The preview methods return values that are as close as possible to exact as possible. For that reason, they are manipulable by altering the on-chain conditions and are not always safe to be used as price oracles. This specification includes convert methods that are allowed to be inexact and therefore can be implemented as robust price oracles. For example, it would be correct to implement the convert methods as using a time-weighted average price in converting between assets and shares.

Integrators of EIP-4626 Vaults should be aware of the difference between these view methods when integrating with this standard. Additionally, note that the amount of underlying assets a user may receive from redeeming their Vault shares (previewRedeem) can be significantly different than the amount that would be taken from them when minting the same quantity of shares (previewMint). The differences may be small (like if due to rounding error), or very significant (like if a Vault implements withdrawal or deposit fees, etc). Therefore integrators should always take care to use the preview function most relevant to their use case, and never assume they are interchangeable.

Finally, EIP-4626 Vault implementers should be aware of the need for specific, opposing rounding directions across the different mutable and view methods, as it is considered most secure to favor the Vault itself during calculations over its users:

• If (1) it’s calculating how many shares to issue to a user for a certain amount of the underlying tokens they provide or (2) it’s determining the amount of the underlying tokens to transfer to them for returning a certain amount of shares, it should round down.
• If (1) it’s calculating the amount of shares a user has to supply to receive a given amount of the underlying tokens or (2) it’s calculating the amount of underlying tokens a user has to provide to receive a certain amount of shares, it should round up.

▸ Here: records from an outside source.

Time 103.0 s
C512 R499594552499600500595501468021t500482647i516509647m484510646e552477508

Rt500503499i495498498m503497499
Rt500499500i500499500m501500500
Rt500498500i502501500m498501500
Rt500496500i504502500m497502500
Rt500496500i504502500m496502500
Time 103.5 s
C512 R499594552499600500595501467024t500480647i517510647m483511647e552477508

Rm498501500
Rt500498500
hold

The only functions where the preferred rounding direction would be ambiguous are the convertTo functions. To ensure consistency across all EIP-4626 Vault implementations it is specified that these functions MUST both always round down. Integrators may wish to mimic rounding up versions of these functions themselves, like by adding 1 wei to the result.

Although the convertTo functions should eliminate the need for any use of an EIP-4626 Vault’s decimals variable, it is still strongly recommended to mirror the underlying token’s decimals if at all possible, to eliminate possible sources of confusion and simplify integration across front-ends and for other off-chain users.

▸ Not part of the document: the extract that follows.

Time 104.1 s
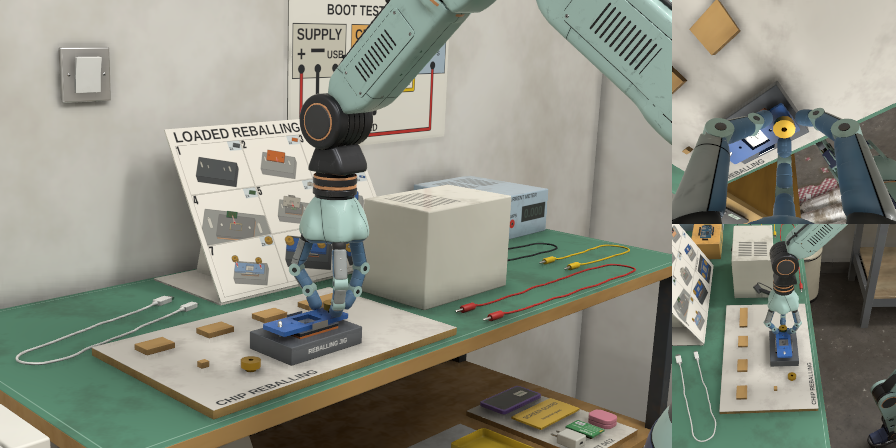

Earlier versions of Compound minted what they called c-tokens to users who supplied liquidity. For example, if you deposited USDC, you would get a separate cUSDC (Compound USDC) back. When you decided to stop lending, you would send back your cUSDC to compound (where it would be burned) then get your pro-rata share of the USDC lending pool.

Uniswap used LP tokens as “shares” to represent how much liquidity someone had put into a pool, (and how much they could withdraw pro-rata) when they redeemed the LP tokens for the underlying asset.

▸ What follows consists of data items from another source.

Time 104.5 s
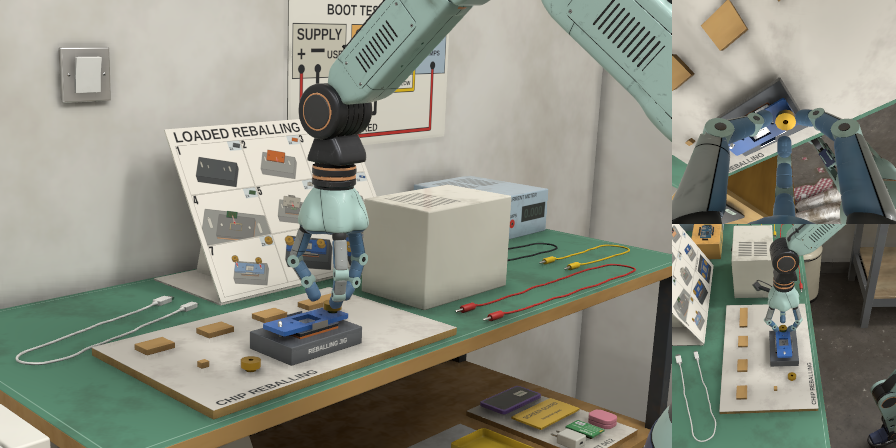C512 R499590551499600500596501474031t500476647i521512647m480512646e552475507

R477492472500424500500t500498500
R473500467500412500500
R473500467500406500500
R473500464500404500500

A flash loan is a smart contract transaction in which a lender smart contract lends assets to a borrower smart contract with the condition that the assets are returned, plus an optional fee, before the end of the transaction. This ERC specifies interfaces for lenders to accept flash loan requests, and for borrowers to take temporary control of the transaction within the lender execution. The process for the safe execution of flash loans is also specified.

If the borrower does not pay back the loan, therequire statement with the message “flash not paid back” will cause the entire transaction to revert.

• Only contracts can work with flashloans
• Flash loans do not need collateral

The most common use case for a flash loan is to do an arbitrage trade. For example, if Ether is trading for $1,200 in one pool and $1,300 in another DeFi application, it would be desirable to buy the Ether in the first pool and sell it in the second pool for a $100 profit. However, you need to money to buy the Ether in the first place. A flash loan is the ideal solution for it, as you don’t need $1,200 lying around. You can borrow $1,200 of Ether, sell it for $1,300, and pay back the $1,200 keeping a $100 profit for yourself (minus fees).

For regular DeFi loans, they typically require some kind of collateral. For example, if you were borrowing $10,000 in stable coins, you would need to deposit $15,000 of Ether as collateral.

If your stable coins loan had a 5% interest and you wanted to refinance with another lending smart contract at 4%, you would need to

1. pay back the $10,000 in stable coins
2. withdraw the $15,000 Ether collateral
3. deposit the $15,000 Ether collateral into the other protocol
4. borrow $10,000 in stable coins again at the lower rate

This would be problematic if you had the $10,000 tied up in some other application. With a flashloan, you can do steps 1-4 without using any of your own stable coins.

In the example above, the borrower was using $15,000 of Ether as collateral. But suppose the protocol is offering a lower collateralization ratio using wBTC (wrapped bitcoin)? The borrower could use a flash loan and a similar set of steps outline above to swap out the collateral instead of the principal.

In the context of DeFi loans, if the collateral falls below a certain threshold, then the collateral can get liquidated — forcibly sold to cover the cost of the loan. In the example above, if the value of the Ether was to drop to $12,000, then the protocol might allow someone to purchase the Ether for $11,500 if they first pay back the $10,000 loan.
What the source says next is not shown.